Corner Canyon’s current 33-member team was selected by judges last spring after more than 60 girls tried out during a three-day period. They were evaluated not only for their abilities in dance, technique and choreography, but also as they interact with others and if they’re coachable, she said. Peterson also reviews their academics and citizenship.
Then, the team practices year-round, with a break in July. In the summer, they practice four hours, concentrating on their endurance, flexibility and technique. Come fall, the focus shifts to choreography, unison and cleaning up their routines.
At the end of the season last year, they qualified for a national competition in Los Angeles and placed second. This year, they were selected to perform at Disneyland and will dance there as well as take master classes in the area instead of competing at a national contest.
In addition to practicing, Peterson encourages the team to participate in community service and they volunteer about six times per year as a team. Recently, they have helped with Festival of Trees benefitting Primary Children’s Medical Center; Leukemia and Lymphoma Society’s Light the Night Walk; Susan G. Komen Race for the Cure for breast cancer; and Dance for Life benefit concert to aid The Road Home homeless shelter.

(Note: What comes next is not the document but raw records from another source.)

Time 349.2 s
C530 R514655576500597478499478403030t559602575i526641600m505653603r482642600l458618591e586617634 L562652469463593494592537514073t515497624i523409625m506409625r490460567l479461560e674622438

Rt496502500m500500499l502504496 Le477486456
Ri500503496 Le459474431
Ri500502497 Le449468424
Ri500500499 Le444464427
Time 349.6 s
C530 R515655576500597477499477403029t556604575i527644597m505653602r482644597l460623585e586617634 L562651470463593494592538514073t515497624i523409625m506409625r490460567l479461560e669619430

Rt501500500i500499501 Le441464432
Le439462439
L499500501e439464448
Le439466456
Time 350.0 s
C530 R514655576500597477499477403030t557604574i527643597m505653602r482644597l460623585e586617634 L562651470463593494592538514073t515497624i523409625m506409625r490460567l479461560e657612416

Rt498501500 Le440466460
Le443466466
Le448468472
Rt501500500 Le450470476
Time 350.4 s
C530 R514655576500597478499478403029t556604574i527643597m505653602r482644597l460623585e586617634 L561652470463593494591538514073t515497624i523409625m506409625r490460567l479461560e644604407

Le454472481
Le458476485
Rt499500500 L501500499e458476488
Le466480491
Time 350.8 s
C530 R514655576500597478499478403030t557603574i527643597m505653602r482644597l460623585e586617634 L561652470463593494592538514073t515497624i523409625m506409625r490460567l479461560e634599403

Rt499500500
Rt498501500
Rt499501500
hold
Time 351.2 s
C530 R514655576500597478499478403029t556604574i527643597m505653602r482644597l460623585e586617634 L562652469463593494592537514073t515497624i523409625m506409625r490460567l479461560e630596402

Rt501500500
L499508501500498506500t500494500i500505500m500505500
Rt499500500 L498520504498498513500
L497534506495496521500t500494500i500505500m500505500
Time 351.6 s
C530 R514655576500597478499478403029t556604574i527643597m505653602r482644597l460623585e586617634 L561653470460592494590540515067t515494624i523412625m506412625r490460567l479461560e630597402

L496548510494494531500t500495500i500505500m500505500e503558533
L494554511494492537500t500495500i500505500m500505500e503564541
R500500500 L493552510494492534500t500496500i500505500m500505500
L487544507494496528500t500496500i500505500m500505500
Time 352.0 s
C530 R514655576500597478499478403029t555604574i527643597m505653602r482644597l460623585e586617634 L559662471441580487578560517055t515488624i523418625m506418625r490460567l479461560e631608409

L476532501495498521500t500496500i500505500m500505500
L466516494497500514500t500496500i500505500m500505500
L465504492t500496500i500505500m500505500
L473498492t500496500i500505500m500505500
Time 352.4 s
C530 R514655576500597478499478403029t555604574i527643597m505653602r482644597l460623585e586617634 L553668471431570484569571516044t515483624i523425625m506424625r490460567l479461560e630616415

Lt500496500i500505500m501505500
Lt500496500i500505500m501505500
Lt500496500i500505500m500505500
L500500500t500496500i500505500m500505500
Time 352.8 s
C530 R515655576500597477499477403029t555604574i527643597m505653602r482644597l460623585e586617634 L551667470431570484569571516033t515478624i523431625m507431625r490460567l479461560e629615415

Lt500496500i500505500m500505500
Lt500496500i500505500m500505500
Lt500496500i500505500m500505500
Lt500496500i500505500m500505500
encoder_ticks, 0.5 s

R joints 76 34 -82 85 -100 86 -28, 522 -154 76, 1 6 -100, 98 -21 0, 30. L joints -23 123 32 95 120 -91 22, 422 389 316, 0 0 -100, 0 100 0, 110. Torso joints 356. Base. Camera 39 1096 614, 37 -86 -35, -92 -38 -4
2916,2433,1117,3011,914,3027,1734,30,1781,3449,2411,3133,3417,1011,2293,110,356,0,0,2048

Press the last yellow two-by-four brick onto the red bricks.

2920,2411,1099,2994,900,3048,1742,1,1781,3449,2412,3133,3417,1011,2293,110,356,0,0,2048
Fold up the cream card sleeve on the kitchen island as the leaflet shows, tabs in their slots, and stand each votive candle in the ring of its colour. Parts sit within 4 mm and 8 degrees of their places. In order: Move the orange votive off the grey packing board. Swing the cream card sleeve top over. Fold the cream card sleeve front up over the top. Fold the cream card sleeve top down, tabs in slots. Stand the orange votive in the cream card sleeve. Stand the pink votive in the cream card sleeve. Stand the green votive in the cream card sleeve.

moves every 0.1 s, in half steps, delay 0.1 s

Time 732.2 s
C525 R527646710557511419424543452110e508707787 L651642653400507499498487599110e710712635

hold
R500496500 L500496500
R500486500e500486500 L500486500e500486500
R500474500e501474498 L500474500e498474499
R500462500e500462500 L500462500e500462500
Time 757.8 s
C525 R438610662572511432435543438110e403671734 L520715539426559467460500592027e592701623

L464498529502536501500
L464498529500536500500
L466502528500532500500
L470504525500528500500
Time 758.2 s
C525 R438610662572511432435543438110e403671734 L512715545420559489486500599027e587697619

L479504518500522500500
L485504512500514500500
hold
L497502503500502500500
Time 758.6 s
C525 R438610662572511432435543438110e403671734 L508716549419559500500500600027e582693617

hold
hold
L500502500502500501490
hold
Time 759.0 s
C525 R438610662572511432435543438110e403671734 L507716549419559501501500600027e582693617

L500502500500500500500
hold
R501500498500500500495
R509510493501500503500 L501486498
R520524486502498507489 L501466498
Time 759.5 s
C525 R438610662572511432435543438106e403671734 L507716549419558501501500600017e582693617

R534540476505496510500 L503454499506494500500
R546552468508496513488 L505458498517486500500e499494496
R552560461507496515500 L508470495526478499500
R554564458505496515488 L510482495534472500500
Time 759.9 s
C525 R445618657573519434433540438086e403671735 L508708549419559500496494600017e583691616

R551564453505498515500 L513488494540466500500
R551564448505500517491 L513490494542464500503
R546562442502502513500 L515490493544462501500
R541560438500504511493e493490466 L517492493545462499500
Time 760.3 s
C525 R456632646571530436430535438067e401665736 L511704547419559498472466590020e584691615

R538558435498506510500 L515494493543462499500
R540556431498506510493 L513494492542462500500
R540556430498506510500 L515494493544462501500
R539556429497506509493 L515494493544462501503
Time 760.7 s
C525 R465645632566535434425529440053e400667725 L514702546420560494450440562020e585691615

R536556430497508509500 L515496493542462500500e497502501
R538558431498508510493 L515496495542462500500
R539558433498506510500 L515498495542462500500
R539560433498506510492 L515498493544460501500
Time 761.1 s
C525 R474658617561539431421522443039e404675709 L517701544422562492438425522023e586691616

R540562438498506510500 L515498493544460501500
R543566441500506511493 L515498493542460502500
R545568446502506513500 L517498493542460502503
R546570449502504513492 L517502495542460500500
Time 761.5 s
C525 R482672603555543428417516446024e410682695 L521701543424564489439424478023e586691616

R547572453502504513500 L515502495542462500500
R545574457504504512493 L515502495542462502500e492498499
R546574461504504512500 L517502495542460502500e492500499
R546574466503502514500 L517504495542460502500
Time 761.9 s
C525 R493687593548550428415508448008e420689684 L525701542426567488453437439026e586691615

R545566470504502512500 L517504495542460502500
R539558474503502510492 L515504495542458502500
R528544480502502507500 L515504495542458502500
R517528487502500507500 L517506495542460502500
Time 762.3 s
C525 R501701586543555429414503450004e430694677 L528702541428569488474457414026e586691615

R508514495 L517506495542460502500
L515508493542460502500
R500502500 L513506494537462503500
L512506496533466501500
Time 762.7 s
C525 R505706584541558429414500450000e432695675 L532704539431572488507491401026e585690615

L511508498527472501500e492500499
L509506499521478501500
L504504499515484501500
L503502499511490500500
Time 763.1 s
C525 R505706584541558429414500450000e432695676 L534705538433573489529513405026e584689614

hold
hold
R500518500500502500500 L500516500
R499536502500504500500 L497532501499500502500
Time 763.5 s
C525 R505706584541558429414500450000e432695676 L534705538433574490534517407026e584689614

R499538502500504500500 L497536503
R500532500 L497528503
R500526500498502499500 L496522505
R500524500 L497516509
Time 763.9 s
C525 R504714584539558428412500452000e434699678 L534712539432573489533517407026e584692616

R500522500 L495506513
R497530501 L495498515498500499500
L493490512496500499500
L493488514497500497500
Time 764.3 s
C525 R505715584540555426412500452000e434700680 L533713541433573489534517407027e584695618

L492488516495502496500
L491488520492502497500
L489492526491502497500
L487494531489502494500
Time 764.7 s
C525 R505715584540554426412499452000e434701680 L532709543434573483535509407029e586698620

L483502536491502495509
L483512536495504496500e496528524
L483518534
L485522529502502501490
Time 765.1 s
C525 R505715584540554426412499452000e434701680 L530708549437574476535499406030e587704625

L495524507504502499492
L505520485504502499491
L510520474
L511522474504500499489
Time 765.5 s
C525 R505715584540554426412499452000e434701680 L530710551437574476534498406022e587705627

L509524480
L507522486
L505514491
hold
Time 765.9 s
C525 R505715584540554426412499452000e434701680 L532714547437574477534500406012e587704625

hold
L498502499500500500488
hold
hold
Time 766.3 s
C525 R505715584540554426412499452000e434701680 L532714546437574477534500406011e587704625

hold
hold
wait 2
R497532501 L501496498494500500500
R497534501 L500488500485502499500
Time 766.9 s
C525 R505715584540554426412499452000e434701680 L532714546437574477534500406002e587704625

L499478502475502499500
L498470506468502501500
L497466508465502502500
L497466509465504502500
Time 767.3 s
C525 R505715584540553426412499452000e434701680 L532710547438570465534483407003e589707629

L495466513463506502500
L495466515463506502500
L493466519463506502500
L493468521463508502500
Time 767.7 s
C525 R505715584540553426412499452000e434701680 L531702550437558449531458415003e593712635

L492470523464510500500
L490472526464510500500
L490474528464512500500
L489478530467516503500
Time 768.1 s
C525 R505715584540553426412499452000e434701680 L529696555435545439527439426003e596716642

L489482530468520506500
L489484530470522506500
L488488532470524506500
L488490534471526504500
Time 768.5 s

“Being part of the team helps with their dance skills and talent and learning teamwork, but high school is also about building character and service helps build a well-rounded experience,” she said.
Area schools with top finishes in hip hop include Hillcrest, first in 4A; Alta, third in 4A; Bingham first in 5A; Brighton, second in 5A; Granger, third in 5A and Riverton, fifth in 5A.
In the officer competition, Hillcrest won the 4A division and Brighton won the 5A. Riverton placed second in 5A, Taylorsville was third and West Jordan High was fourth.
In the lyrical contest, Hillcrest won first place in 4A and Alta was second. In 5A, Brighton was second and Taylorsville was third.
In the 4A military contest, Hillcrest won; Alta was fourth and Kearns placed fifth. In 5A military, Bingham won; Brighton was second and Hunter was fifth.
The 4A dance champion is Hillcrest, with Kearns placing fourth and Alta, fifth. The 5A dance winner is Bingham, with Brighton, third; Taylorsville, fourth; and Hunter, fifth.
In character competition, Hillcrest won the 4A title, with Kearns finishing fourth and Alta, fifth. Bingham won the 5A contest, with Brighton, third, and Hunter, fourth.
The top 10 routines included Hillcrest for officer, character, military, lyrical and dance as well as to Bingham in hip hop and character.
First-place individual winners from Hillcrest include Caroline Tarbet, Alyssa Gustafson and Myranda Scherschligt.